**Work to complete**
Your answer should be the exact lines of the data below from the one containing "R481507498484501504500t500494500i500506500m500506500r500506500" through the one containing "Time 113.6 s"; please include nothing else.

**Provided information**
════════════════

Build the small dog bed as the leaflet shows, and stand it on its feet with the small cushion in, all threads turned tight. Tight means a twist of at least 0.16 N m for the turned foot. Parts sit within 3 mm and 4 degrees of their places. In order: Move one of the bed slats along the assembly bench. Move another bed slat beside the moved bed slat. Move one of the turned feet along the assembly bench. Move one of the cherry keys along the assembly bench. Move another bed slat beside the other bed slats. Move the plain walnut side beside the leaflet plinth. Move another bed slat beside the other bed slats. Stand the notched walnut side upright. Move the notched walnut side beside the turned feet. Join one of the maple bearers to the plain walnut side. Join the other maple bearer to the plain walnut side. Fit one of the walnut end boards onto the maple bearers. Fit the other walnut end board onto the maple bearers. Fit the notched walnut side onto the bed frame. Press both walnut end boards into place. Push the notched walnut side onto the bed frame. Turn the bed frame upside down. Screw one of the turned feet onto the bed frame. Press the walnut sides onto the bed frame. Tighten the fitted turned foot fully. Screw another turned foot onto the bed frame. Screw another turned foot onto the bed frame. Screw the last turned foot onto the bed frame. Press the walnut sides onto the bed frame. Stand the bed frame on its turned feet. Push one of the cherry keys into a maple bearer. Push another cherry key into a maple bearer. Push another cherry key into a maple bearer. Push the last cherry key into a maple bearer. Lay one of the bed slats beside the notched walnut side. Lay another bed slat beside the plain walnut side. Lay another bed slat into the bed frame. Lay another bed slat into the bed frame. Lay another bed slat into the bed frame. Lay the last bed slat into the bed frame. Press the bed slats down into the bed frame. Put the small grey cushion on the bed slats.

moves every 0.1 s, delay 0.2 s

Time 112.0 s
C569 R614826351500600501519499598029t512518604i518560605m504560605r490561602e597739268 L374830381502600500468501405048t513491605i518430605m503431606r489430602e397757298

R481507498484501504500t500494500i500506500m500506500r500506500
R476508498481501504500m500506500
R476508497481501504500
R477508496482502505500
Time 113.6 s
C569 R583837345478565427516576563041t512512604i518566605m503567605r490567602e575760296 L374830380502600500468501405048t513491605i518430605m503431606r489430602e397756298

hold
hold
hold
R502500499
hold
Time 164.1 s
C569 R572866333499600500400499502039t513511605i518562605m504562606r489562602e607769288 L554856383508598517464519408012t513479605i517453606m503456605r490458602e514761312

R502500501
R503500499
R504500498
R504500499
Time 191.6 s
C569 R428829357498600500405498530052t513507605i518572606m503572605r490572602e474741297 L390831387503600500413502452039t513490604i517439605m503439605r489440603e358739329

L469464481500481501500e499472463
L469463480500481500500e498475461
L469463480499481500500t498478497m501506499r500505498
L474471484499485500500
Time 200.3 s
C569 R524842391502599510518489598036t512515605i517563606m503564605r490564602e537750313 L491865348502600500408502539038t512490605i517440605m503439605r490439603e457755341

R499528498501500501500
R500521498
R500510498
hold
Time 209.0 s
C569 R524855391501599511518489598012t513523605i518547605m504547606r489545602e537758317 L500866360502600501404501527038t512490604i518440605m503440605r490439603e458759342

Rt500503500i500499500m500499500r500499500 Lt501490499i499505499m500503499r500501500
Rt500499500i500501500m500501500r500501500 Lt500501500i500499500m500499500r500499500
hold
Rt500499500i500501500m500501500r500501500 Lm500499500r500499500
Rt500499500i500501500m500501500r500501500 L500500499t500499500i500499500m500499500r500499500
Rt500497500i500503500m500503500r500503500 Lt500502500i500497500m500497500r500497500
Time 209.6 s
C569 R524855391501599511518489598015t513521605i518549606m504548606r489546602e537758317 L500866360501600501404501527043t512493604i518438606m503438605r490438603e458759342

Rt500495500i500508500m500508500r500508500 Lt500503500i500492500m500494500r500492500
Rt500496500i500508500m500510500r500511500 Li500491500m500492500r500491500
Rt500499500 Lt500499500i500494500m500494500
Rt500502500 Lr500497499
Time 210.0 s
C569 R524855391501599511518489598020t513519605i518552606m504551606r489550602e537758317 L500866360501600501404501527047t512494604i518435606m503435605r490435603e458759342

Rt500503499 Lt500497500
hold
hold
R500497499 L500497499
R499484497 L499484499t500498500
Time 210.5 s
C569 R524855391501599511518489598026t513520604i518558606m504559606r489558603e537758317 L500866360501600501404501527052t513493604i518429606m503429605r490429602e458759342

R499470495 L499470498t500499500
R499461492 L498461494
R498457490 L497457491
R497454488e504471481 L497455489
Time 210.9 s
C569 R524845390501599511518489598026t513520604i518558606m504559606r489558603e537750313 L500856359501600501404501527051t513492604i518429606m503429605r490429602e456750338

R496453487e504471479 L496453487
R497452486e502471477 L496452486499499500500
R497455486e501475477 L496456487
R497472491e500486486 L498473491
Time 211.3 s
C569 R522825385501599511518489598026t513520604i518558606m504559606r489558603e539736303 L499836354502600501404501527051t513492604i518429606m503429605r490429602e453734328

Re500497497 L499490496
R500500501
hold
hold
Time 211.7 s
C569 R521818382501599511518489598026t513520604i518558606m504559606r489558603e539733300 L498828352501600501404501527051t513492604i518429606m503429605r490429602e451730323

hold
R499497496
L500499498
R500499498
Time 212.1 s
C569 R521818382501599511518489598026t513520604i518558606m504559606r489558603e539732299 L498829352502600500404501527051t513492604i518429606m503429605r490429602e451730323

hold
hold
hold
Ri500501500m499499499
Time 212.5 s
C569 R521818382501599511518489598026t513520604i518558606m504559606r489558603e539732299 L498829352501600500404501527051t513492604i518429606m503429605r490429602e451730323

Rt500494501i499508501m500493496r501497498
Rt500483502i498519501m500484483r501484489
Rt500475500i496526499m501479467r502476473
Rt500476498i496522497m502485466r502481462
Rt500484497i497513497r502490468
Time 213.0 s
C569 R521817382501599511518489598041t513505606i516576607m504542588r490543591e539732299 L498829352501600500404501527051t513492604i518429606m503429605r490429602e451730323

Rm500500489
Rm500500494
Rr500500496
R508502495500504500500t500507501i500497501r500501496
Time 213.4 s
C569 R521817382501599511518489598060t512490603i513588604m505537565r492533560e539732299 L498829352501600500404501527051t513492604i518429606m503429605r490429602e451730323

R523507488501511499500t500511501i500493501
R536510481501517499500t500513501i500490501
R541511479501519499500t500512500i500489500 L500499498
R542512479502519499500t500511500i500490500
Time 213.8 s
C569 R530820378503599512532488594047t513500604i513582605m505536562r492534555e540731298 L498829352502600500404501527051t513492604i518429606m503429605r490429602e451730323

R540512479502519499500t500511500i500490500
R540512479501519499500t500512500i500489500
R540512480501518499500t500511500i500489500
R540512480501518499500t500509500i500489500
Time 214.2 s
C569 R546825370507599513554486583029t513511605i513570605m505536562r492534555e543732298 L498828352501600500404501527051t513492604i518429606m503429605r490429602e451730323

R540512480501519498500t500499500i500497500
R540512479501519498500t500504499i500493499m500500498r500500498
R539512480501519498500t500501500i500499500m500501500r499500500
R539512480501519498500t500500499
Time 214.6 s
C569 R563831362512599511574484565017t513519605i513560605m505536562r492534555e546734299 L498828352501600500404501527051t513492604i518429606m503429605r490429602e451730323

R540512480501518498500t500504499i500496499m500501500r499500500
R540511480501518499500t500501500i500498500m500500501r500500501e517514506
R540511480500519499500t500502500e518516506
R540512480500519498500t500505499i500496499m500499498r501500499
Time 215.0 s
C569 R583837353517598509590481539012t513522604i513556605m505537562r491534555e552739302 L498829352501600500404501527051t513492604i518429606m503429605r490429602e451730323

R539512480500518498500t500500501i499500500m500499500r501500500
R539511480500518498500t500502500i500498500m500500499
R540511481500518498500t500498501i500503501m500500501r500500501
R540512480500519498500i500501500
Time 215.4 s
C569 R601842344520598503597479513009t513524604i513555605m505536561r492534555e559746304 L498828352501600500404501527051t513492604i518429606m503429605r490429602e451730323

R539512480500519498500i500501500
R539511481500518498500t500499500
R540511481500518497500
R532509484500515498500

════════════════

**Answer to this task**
R481507498484501504500t500494500i500506500m500506500r500506500
R476508498481501504500m500506500
R476508497481501504500
R477508496482502505500
Time 113.6 s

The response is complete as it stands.